Las des courriers (une quinzaine au total), actions de communication et autres tentatives de médiation auprès de l’Arcep, les élus estiment "avoir épuisé toutes les voies 'amiables' pour qu’Orange honore sa signature". "Nous avons perdu la confiance et voulons reprendre la main", résume Frédéric Soulier qui se dit aussi fatigué des "filouteries" d’Orange, jamais avare d’un bon prétexte pour expliquer ses retards. Les engagements L33-13 ayant été signés par l’État, la collectivité n'a cependant pas d’autre choix que de s’en remettre au gouvernement. Dans un courrier parti le jour même, la collectivité adresse un ultimatum à Orange tout en ne se faisant guère d’illusion sur un achèvement des travaux début 2023. Le courrier exige donc l’application des sanctions prévues par la loi. Selon les calculs de la collectivité, les amendes pourraient aller "de 9 millions d’euros - soit 1.500 euros par logement non raccordable et 5.000 euros par local à usage professionnel - à 25 millions d’euros, sur la base de 450.000 euros par zone arrière de point de mutualisation sans complétude de déploiement". Parallèlement, la collectivité annonce vouloir arrêter de payer les redevances pour l’usage des infrastructures d’Orange. "Cet argent servira à achever la complétude de la couverture", précise le président de l’agglomération. En pratique, la collectivité demande l’établissement d’un constat de carence afin de pouvoir confier l’achèvement des travaux au syndicat mixte Dorsal.

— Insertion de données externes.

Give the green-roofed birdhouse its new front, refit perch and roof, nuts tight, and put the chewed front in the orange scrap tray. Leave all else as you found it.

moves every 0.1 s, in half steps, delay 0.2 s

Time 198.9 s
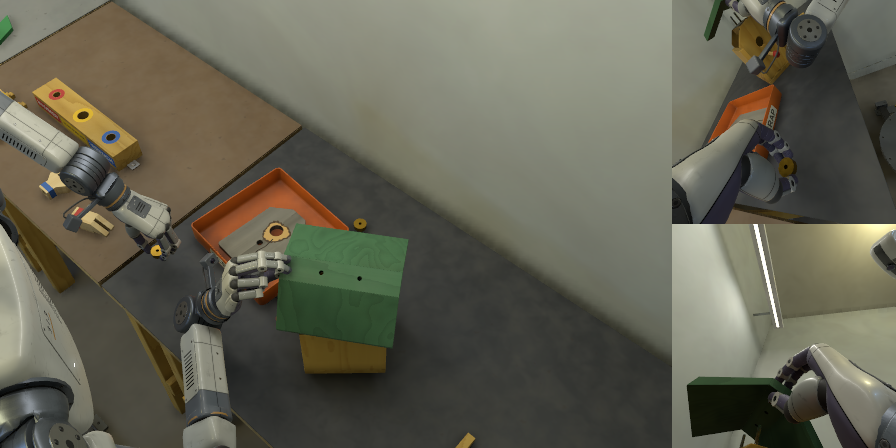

Un AMI lancé aux autres collectivités

Car la démarche a le plein soutien du réseau d’initiative publique limousin qui constate des retards également à Limoges où 12.000 prises sont toujours manquantes dans le périmètre de la zone Amii. Un retard que le syndicat ne s’explique pas. "Sur les trois départements couverts par Dorsal, nous avons fibré la totalité du territoire en 36 mois mais il est vrai que nous y avons mis les moyens nécessaires. Est-ce l’incompétence ou s’agit-il d’une opération montée de toute pièce ?", s’interroge Jean-Marie Bost, président de Dorsal. Lançant "un appel à manifestation d’intérêt" à destination des autres collectivités victimes des lenteurs d’Orange ou de SFR/Xp Fibre en zone Amii, les élus espèrent que leur initiative fera boule de neige afin de pouvoir se faire entendre des pouvoirs publics. D’autant plus qu’au-delà des zones Amii, les collectivités s’inquiètent aussi des risques de complétude pesant sur les zones Amel. On rappellera que ces zones Amel, lancées en 2018, correspondent à des zones non couvertes par des RIP sur lesquels des opérateurs privés se sont positionnés. Or, comme le relève régulièrement l’Avicca dans son analyse des statistiques, les Amel suivent le chemin des zones Amii en matière de retards et lenteurs. Un positionnement de l’État est, dans tous les cas, attendu de pied ferme par les collectivités. Car lors de son audition devant les sénateurs la semaine dernière (voir notre article du 30 novembre 2022), Christel Heydemann, la directrice générale d’Orange, s’était étonnée de potentielles sanctions "pour quelques milliers de prises manquantes", l’opérateur contestant les chiffres avancés par les collectivités.

Ralentissement généralisé des déploiements dans les agglomérations

Dans son dernier état des lieux des déploiements FTTH (novembre 2022), l’Arcep relève "qu’en zone dense et en zone Amii, le rythme chute de moitié par rapport à le même période l’an dernier". Une diminution d’autant plus préoccupante que les taux de complétude sont de 87% des locaux dans les communes pilotées par Orange et de 95% pour celles gérées par SFR, loin des 100% promis pour 2022. Des chiffres nationaux qui cachent d’importantes disparités entre territoires. Selon l’Avicca, la situation la pire serait en Saône-et-Loire où une collectivité n’a que 38% de son territoire desservi ou encore Avignon avec 67% des locaux câblés. Pour le moment, le régulateur se contente cependant de qualifier ces chiffres "d’insuffisants". Concernant les sanctions, le régulateur s’est toujours défaussé sur l’État, seul signataire des engagements Amii avec Orange et SFR.